Per-agent model configuration

Different phases have different requirements. OSINT involves many tool calls with simple reasoning—a fast, cheap model works well. Report generation requires synthesizing findings into coherent prose—a more capable model helps.

Fackel uses environment variables (FACKEL_MODEL_OSINT, FACKEL_MODEL_REPORT, etc.) so each agent can use a different model. The default falls back to gpt-5-mini for all agents.

Two-tier prompting

All agents share a soul prompt: a markdown document that defines identity, anti-hallucination rules, and output constraints. Each agent also receives a skill prompt: a phase-specific playbook with strategy guidelines, tool usage patterns, and prioritization rules.

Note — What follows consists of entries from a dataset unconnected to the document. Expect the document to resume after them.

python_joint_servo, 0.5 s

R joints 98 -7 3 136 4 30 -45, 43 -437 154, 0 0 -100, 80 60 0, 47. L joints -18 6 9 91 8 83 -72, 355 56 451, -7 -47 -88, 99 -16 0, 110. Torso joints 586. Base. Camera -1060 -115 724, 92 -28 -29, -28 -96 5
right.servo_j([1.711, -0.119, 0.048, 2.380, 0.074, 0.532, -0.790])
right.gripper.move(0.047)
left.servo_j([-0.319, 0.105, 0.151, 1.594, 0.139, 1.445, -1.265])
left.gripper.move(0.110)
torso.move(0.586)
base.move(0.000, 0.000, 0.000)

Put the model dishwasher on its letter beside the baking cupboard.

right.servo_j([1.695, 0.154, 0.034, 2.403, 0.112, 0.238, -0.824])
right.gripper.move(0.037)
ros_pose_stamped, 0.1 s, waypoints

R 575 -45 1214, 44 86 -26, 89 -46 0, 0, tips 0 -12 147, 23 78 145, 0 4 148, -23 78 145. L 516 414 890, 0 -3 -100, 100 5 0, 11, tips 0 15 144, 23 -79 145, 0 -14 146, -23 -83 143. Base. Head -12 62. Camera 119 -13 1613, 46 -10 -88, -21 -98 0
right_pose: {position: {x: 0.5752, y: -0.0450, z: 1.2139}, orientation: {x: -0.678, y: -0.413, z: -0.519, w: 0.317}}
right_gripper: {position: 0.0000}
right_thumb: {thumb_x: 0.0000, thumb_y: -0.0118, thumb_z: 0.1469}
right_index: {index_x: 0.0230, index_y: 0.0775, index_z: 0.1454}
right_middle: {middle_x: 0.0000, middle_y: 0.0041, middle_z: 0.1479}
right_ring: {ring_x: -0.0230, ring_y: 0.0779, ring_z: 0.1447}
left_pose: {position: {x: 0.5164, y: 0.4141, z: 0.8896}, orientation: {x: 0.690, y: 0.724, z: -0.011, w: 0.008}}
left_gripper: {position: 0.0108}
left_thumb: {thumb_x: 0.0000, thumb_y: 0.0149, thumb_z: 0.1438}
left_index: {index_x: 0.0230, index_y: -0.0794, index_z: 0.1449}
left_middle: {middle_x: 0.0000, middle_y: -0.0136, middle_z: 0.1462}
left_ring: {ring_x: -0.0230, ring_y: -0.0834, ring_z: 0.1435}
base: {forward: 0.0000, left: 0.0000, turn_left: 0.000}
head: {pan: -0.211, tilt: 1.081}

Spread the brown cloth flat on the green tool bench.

The separation matters because it prevents prompt drift. The soul prompt enforces consistent behavior (never fabricate findings, always cite tool output) while skill prompts can be iterated independently per phase.

Observability

Setting two environment variables enables LangSmith tracing. All agent phases appear as hierarchical traces with token usage, tool I/O, latency, and middleware activity. No code changes required—LangGraph’s callback system handles it.

For terminal output, Fackel streams tool calls and results in real time. Verbose mode (-v) also shows the model’s reasoning steps (the “thought” portion of ReAct).

What I’d do differently

Stricter output schemas. Some agents return free-text summaries that downstream agents must parse. Structured output (Pydantic models) for inter-phase communication would make the pipeline more deterministic.

Cost tracking per run. LangSmith provides token counts, but an in-pipeline cost estimator that could halt execution if a run exceeds a budget would be valuable for production use.

Better test coverage for agent decisions. Unit testing individual tools is straightforward. Testing that an agent makes reasonable strategic decisions given a particular context is harder and where most of the risk lies.

Running it

# Install
git clone https://github.com/flaviomilan/fackel.git
cd fackel && uv sync --python 3.12

# Configure
cp .env.example .env  # set OPENAI_API_KEY

# Passive scan only
fackel example.com --no-active-scan

# Full scan with verbose output
fackel example.com -v

The project is open source under Apache 2.0: github.com/flaviomilan/fackel.